If you have purchased our Farmgate Tulips you will know that they are as crisp and fresh as they come. This is because they are grown in an ideal temperate climate over the winter months in Tasmania. Yep, that's right. They get to experience the full blow of the Tasmanian winter chill. Fortunately, they love this cold exposure. It means they take a little longer to grow and develop than in other parts of Australia, however, this slower-growing cycle means that they have fabulous stem strength, flower vibrancy, and vase longevity.
But, to ensure they stay strong and vibrant in your home you need to take good care of them. As they say, the more love you give, the more love you receive. The farm has done its absolute best to grow, pick and deliver them to you, and now that they're in your hands, here are some tips and tricks to ensure you get the best vase life in your home. It will also help you to better understand how to minimise Tulips from flopping.
Cut off the stems at an angle
When you get them home and unwrap them, snip about 1cm of each stem off at a 45-degree angle. This increases the area for water absorption. Some people suggest actually cutting 1cm vertically up the stem as well. However, we only tend to do this on woodier stemmed flowers.
Wash any farm soil from the stems
Our no-fuss approach means there may be some remnants of some farm soil caught in the lower leaves that you may have to wash off by running under the tap. Some lower leaves may look a little untidy or damaged but these have been left on the bunch to protect the stems in transport. If they are damaged and will sit under the water line in the vase then simply pull them off with a downward motion.
Choose the right height vase
Did you know that Tulips grow (quite a lot) in stem length while in the vase? So choose a vase that has been cleaned thoroughly with hot water and one that will support them as they grow in height. They are amazing to watch! I tend to put my Tulips in a vase that is at least half the height of the flower stems (if not a little higher)
Keep the damaged leaves out of the water
It's ideal to leave the leaves on the Tulip stem, in fact, I believe keeping the leaves on helps give them some structure and strength in the vase. However, if the leaves have been damaged below the water level we tend to pull them off because this can cause bacterial growth and accelerate wilting. The Tulip leaves that are below the water line will deteriorate at a quicker rate. Remove any leaves that do not look healthy. Some of the Tulip leaf tips may deteriorate or change colour over time too. If they have marks or don't look that nice I simply snip these off as well to keep the vase looking fresher for longer.

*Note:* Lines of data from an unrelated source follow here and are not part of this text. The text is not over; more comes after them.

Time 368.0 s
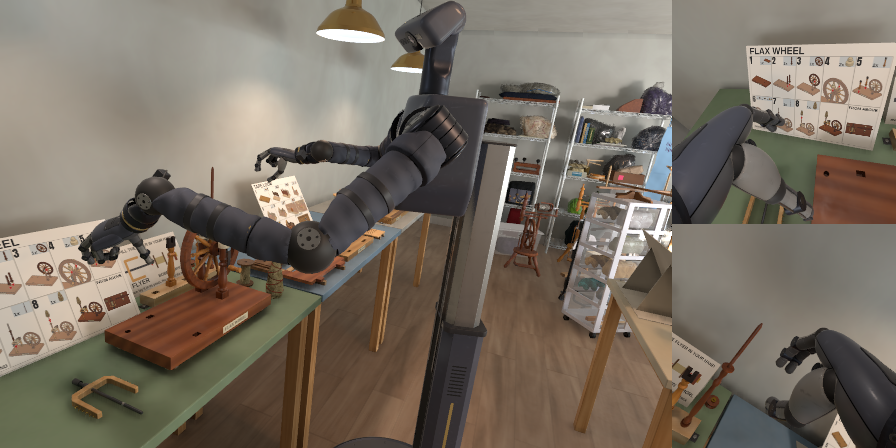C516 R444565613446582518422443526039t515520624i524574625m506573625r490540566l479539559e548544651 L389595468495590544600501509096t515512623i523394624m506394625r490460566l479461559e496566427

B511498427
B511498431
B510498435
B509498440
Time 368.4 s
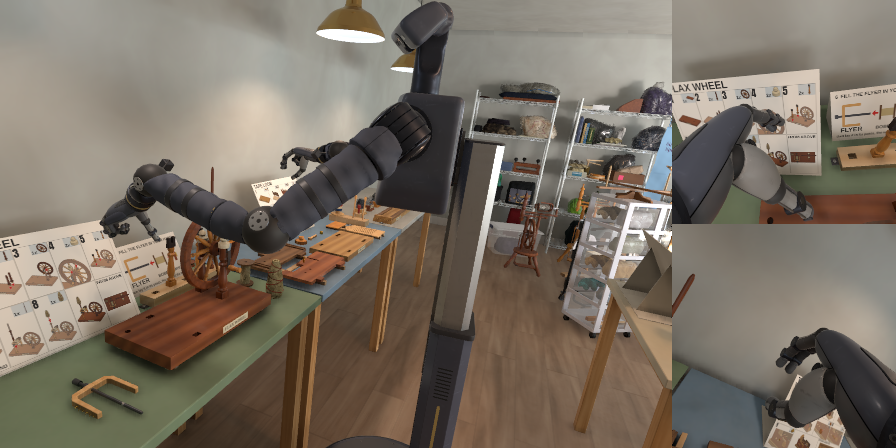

Fresh water for fresh flowers
Make sure you place your Tulips in a clean vase with fresh water and fill it to at least 1/3 full. Tulips are thirsty flowers. Their succulent stems need to remain hydrated so keep an eye on the water level. I always encourage people to trim their flower stems regularly when at home and refresh the water as often as possible. However what I find with Tulips is that the more I fuss, the more they may lose their structure. If you want your Tulips to stand tall in your vase and the water hasn't discoloured - just top the vase up with water without removing the flowers from the vase. I find that if you remove the Tulips from the vase too often to snip the ends they lose a little structure and flop.
Out of direct sunlight
Tulips are phototropic which means they turn towards the light. This is part of their charm but try to keep them out of direct sunlight which warms the flowers and causes them to lose their stem strength. They thrive in cooler temperatures so ensure your home is relatively cool for longer vase life. Keep them away from heat sources such as heaters, lamps, and air conditioners too.
Should I add something to the water to prolong vase life
There are a couple of reasons why people add pennies, sugar, lemon-lime soda, aspirin, or bleach to the water. The first is to give them some additional sugar for energy and the second is to minimise bacterial growth.
However, in our opinion, there is no reason why you should add any of these additives to the water when placing our Farmgate Flowers in a vase. Simply use fresh, cold water. There is no need for anything else. Our flowers are fresh and come straight from the farm so they have sufficient energy reserves to flower properly and next to no bacterial growth in the water or on the stems. You can avoid bacterial build-up by simply changing the water regularly.
Myth or Truth
Some say that pricking the tulip stem under the head with a toothpick or pin gives them an extended vase life and prevents them from drooping as well. I often hear this and am not yet fully convinced but will validate my thoughts with some of my own experiments.
- Cut stems at an angle before placing them in a vase for better absorption
- Wash any farm soil from the lower stems so vase water remains clean
- Choose the right height vase and don't play and fuss with flowers too much
- Leave the leaves on the stem but remove the lower ones if damaged
- Tulips are thirsty so keep an eye on the water level and top up
- Keep out of direct sunlight. The cooler the room the stronger they stay
- A clean vase and fresh water for fresh flowers.
- Our flowers are fresh and long-lasting so additives are not a necessity.